Host: Do you think OpenClaw impresses users because of this or because of more extensive tool access?
Karpathy: I think OpenClaw has many great ideas. Peter did an excellent job. I met him recently and talked to him. He's quite humble, but I think he's innovating in five different dimensions simultaneously and then integrating them. For example, that “soul.md,” he really carefully crafted an attractive and interesting personality. I think many agents haven't got this right.
Claude has a good personality. It feels like a teammate, getting excited with you. Interestingly, Codex in ChatGPT is very lively and energetic, but the programming agent Codex is very dull. It seems not to care about what you're creating, even though it completes the task, it doesn't seem to understand what we're building.
Host: Indeed.
Karpathy: Another thing, like Claude, I think they've adjusted the “personality” of the model quite well. When Claude praises me, I really feel like I deserve it. Because when the ideas I give it are not well - developed, its reaction isn't strong. But when it's a really good idea by my own standards, it seems to give a little more reward. I kind of want to win its praise. It's really strange.
Personality is very important, and many other tools may not pay as much attention to it. Peter really cares about this, so he got it right. Then there's the memory system, and the design of accessing all functions through a single WhatsApp entry is also very good.
03. “Everything Should Be an API Endpoint, and Agents Are the Glue”
Host: Have you used OpenClaw to do anything interesting outside of programming?
Karpathy: In January, I went through a period of “OpenClaw psychosis.” I built an OpenClaw to take care of my home and named it “Dobby the House - Elf.” I used an agent to find all the smart home subsystems on my home local network, and I was quite surprised that it worked out - of - the - box.

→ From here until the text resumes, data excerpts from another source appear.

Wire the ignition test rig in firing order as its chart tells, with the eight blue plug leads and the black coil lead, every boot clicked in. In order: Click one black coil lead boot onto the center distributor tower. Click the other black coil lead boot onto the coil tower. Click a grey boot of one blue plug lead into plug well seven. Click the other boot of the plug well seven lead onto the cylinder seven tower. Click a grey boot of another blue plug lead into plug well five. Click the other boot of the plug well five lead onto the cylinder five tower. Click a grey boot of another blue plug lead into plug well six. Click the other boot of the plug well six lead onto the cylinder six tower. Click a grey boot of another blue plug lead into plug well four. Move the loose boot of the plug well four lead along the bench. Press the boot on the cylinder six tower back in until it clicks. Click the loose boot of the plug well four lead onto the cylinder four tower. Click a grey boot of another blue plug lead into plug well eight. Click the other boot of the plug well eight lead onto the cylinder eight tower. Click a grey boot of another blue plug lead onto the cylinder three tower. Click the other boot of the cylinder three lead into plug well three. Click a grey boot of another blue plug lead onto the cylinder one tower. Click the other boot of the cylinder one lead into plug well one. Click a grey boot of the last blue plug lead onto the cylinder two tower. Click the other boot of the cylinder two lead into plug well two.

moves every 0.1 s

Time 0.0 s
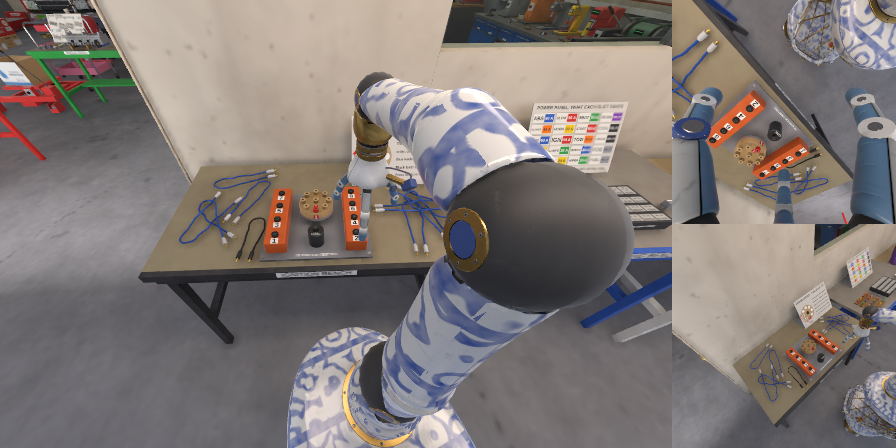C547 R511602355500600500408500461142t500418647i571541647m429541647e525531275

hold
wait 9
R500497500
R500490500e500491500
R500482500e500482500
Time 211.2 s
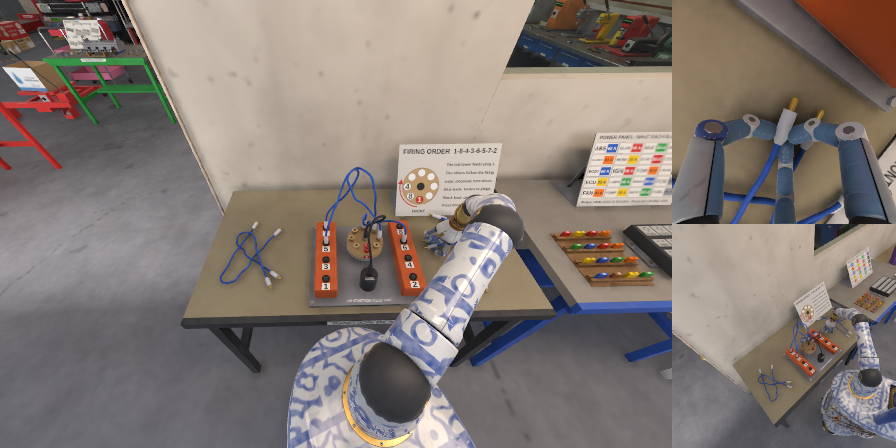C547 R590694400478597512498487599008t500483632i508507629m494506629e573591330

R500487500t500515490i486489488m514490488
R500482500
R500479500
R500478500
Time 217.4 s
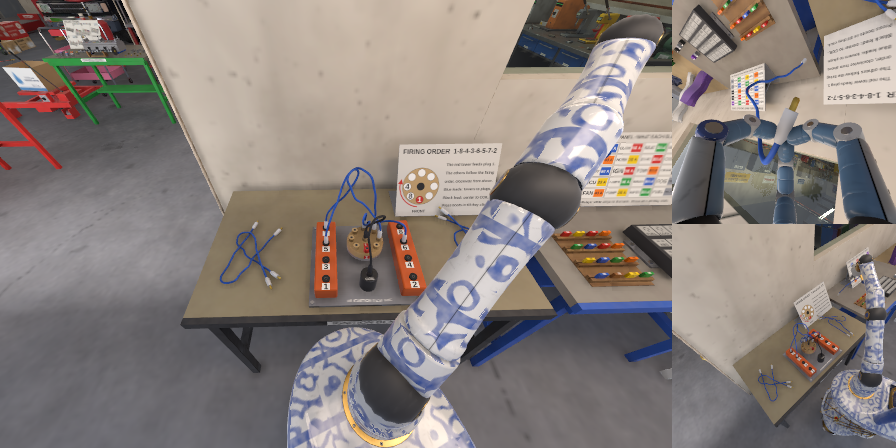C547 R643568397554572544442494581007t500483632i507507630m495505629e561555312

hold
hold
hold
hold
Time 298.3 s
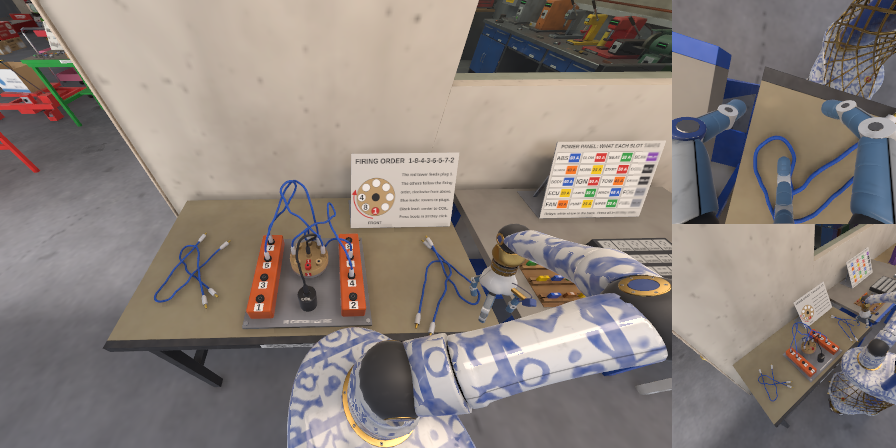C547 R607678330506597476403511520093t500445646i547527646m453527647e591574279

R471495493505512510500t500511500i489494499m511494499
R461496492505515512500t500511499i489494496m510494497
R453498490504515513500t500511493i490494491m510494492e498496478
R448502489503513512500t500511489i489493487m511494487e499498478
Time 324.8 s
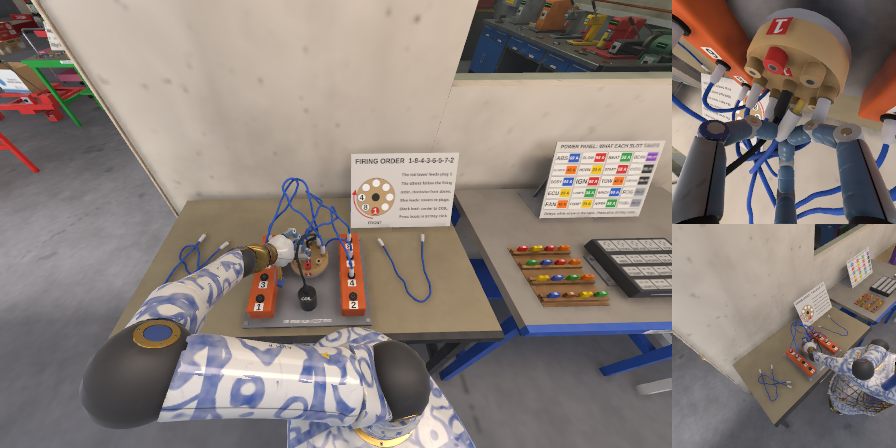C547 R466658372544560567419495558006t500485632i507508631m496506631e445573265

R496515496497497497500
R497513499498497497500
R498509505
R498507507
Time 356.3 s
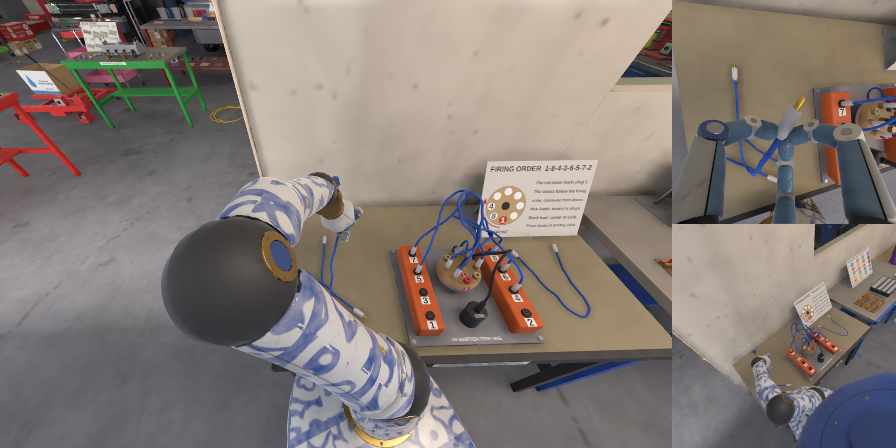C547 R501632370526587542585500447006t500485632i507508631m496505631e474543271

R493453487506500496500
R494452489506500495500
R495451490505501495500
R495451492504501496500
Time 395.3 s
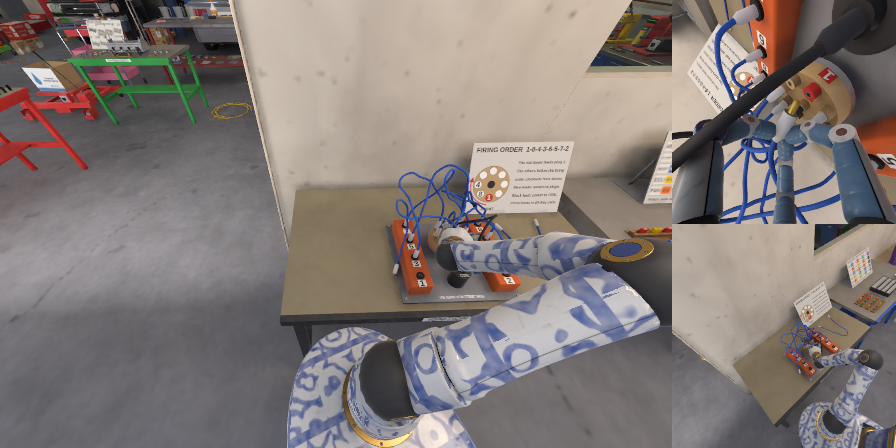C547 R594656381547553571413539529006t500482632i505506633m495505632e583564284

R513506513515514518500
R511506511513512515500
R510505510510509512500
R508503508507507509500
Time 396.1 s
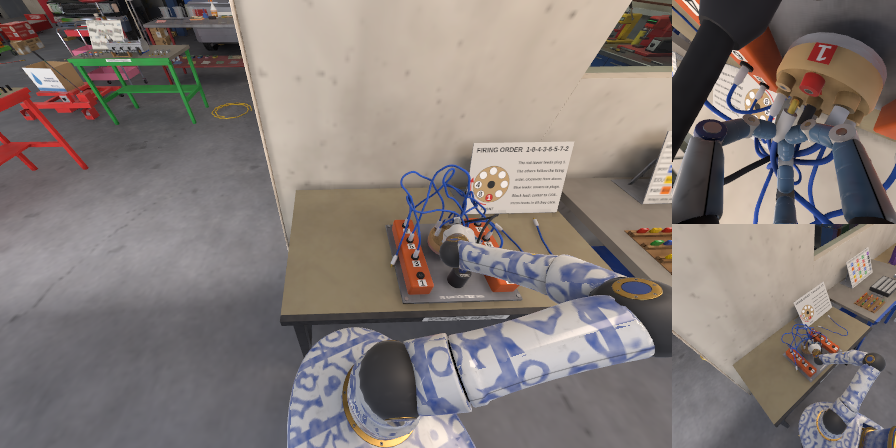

I just told it, “There's a Sonos in the house. Can you find it?” It did an IP scan, found the Sonos speaker, and since it wasn't password - protected, it logged in directly. Then it started reverse - engineering to see how these systems worked, did some web searches, found the API endpoint directly, asked if I wanted to try it, and then the music started playing.
The same goes for the lights. It basically hacked into the system, figured out the whole thing, created an API, and created a dashboard. I can see the command center for all the lights in my house and turn them on and off. I can tell it, “Dobby, it's time to go to bed.” This command can turn off all the lights, and it also controls all my lights, air conditioners, curtains, pool, spa, and security system.
I have a camera pointing outside the house. Every time someone comes in, it first does a change detection, then uses Qwen based on the change detection, and finally sends me a WhatsApp message with an image of the outside. For example, “Hey, the FedEx truck just arrived. You might want to check it out. You've received mail.” This is what Dobby just sent me. It's really incredible.
Dobby takes care of the house, and I send it messages via WhatsApp. These macro - actions are really interesting. I haven't really pushed it further. I think some people are doing even crazier things. But even just for home automation settings, I used to need six completely different apps, but now I don't. Dobby controls everything with natural language. It's amazing. I don't think I've fully pushed this paradigm to the limit, but it's already very helpful and inspiring.
Host: Do you think this shows what people want from a user experience perspective? Because learning new software and new UIs requires human effort, which has been overlooked in the past.
Karpathy: To some extent, it's true. What OpenClaw achieves is essentially deduced from the perspective of “what people think AI should be like”. The AI in people's minds is not the original large model in the strict sense—a large model is just a token generator. But the AI people imagine is something with a personality and an identity. You can share things with it, and it will remember, just like an entity behind WhatsApp, which is easier to understand.